Ada Potensi Suku Bunga Acuan BI Naik 75 Bps, Ini Alasannya

Cantika Adinda Putri & Hadijah Alaydrus, CNBC Indonesia
19 October 2022 09:50
FILE PHOTO: People walk in the courtyard of Indonesia's central bank, Bank Indonesia, in Jakarta, Indonesia September 22, 2016.REUTERS/Iqro Rinaldi/File Photo
Foto: REUTERS/Iqro Rinaldi

Jakarta, CNBC Indonesia - Tekanan eksternal akibat 'strong dollar' yang memicu anjloknya rupiah hingga kaburnya investor asing akan memaksa Bank Indonesia (BI) bersikap 'hawkish' dalam kebijakan moneternya.

Rapat Dewan Gubernur BI pada 19-20 Oktober 2022, diyakini akan memutuskan kenaikan lanjutan suku bunga acuan. Sebelumnya BI telah menaikkan suku bunga sebesar 50 basis points (bps) menjadi 4,25% pada September 2022.

Kali ini, proyeksi paling ekstrem, BI akan mempertimbangkan kenaikan 75 bps, meskipun kecenderungan mengarah kepada dosis 50 bps.
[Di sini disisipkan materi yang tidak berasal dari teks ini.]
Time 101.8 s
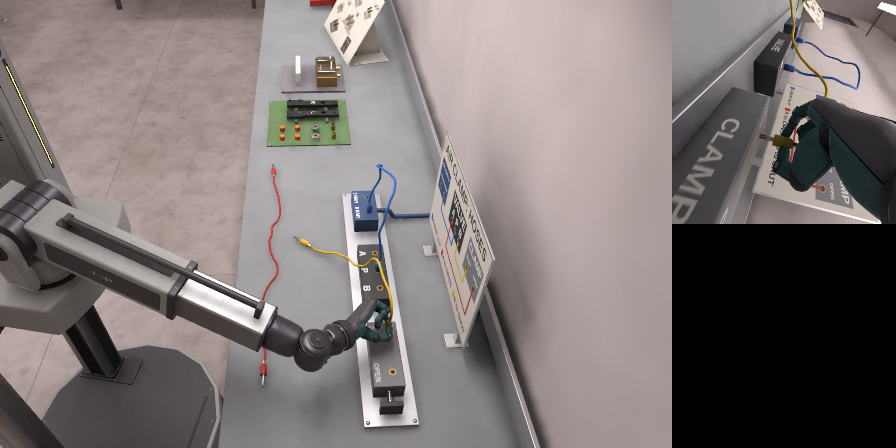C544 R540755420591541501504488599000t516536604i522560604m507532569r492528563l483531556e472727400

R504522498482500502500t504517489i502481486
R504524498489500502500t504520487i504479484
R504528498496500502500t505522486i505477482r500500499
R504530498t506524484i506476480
Hal tersebut diungkapkan dalam laporan Bahana Sekuritas yang disusun oleh Kepala Ekonom Putera Satria Sambijantoro dan timnya.

"Kenaikan suku bunga 75 bps secara aktif dipertimbangkan dalam pertemuan itu (RDG). Walaupun, pejabat BI akhirnya menyelesaikan dengan kenaikan suku bunga 50 bps, banyak yang sebenarnya condong ke arah pergerakan 75 bps daripada hanya 25 bps, karena mereka khawatir tentang penyempitan perbedaan hasil dengan AS dan potensi kenaikan kuat dalam inflasi inti domestik," tulis Bahana Sekuritas, dalam laporannya, Rabu (19/10/2022).

Dengan demikian, kecenderungan kenaikan 50bps cukup kuat sesuai konsensus ekonom. Namun, Bahana melihat dosis 75 bps menjadi 5,0% dapat dilakukan jika BI ingin menanamkan kepercayaan ke pasar.

Selain itu, BI tertinggal di belakang bank sentral lainnya. Kondisi saat ini, likuiditas dolar perlahan susut di pasar. Jelas ini masa-masa sulit setelah windfall profit dari kenaikan harga komoditas reda.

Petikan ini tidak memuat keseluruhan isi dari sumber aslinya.